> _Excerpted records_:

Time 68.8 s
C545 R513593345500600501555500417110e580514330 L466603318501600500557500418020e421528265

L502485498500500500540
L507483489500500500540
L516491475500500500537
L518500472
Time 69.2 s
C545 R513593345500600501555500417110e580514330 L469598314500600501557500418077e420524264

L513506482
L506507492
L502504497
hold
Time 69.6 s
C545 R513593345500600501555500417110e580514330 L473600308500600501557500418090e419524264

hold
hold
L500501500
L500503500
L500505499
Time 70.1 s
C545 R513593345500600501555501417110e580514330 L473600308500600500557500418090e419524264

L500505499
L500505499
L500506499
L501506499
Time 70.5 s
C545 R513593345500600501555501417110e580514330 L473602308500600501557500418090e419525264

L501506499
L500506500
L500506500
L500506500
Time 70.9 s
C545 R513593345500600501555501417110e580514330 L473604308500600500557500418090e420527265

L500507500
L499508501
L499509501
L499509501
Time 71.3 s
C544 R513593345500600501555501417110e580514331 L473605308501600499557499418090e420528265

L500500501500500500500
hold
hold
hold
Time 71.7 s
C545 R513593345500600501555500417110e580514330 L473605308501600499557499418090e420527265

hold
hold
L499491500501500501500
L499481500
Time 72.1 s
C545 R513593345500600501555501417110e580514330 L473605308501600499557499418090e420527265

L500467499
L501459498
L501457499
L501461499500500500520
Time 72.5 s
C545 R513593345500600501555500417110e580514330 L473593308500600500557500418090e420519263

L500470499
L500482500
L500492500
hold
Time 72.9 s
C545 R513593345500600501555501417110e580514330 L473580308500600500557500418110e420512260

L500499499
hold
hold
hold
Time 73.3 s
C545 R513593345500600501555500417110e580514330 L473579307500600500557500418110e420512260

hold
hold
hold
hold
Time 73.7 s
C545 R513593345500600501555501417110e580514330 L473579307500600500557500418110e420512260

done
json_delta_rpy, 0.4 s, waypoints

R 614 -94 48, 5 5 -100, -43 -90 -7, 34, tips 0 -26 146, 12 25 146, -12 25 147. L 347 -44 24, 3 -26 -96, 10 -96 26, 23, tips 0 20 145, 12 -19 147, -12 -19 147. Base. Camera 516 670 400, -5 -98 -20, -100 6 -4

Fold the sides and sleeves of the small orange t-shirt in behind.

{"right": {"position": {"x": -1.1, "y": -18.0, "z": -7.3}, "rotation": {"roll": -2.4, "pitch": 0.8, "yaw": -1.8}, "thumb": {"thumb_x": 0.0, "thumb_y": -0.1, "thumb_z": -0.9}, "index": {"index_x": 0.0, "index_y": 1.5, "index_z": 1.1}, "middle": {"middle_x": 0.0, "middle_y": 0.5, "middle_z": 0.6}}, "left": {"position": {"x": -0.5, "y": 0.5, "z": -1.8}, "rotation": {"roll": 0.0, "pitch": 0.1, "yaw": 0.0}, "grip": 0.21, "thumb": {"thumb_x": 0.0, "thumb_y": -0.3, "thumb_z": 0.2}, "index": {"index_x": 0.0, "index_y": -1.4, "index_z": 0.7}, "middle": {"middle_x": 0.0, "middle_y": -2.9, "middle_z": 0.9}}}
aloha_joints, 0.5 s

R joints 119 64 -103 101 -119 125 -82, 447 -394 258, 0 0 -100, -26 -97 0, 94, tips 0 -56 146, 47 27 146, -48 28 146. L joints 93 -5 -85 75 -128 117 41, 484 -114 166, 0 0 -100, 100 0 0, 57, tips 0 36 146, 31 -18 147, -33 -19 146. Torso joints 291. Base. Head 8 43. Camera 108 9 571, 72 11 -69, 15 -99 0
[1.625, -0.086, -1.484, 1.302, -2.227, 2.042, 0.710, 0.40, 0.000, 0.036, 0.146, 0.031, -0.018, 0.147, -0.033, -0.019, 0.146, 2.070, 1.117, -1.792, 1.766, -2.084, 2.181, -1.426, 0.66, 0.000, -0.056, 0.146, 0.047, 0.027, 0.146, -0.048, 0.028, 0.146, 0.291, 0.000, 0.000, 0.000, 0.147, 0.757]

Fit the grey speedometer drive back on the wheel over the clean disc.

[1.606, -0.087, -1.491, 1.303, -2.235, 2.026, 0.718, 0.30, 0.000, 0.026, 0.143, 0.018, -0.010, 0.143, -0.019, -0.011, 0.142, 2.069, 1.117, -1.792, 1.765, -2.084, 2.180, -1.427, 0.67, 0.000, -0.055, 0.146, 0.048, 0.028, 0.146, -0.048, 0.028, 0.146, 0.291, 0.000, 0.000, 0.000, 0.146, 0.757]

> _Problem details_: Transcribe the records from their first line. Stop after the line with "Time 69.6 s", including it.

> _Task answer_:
Time 68.8 s
C545 R513593345500600501555500417110e580514330 L466603318501600500557500418020e421528265

L502485498500500500540
L507483489500500500540
L516491475500500500537
L518500472
Time 69.2 s
C545 R513593345500600501555500417110e580514330 L469598314500600501557500418077e420524264

L513506482
L506507492
L502504497
hold
Time 69.6 s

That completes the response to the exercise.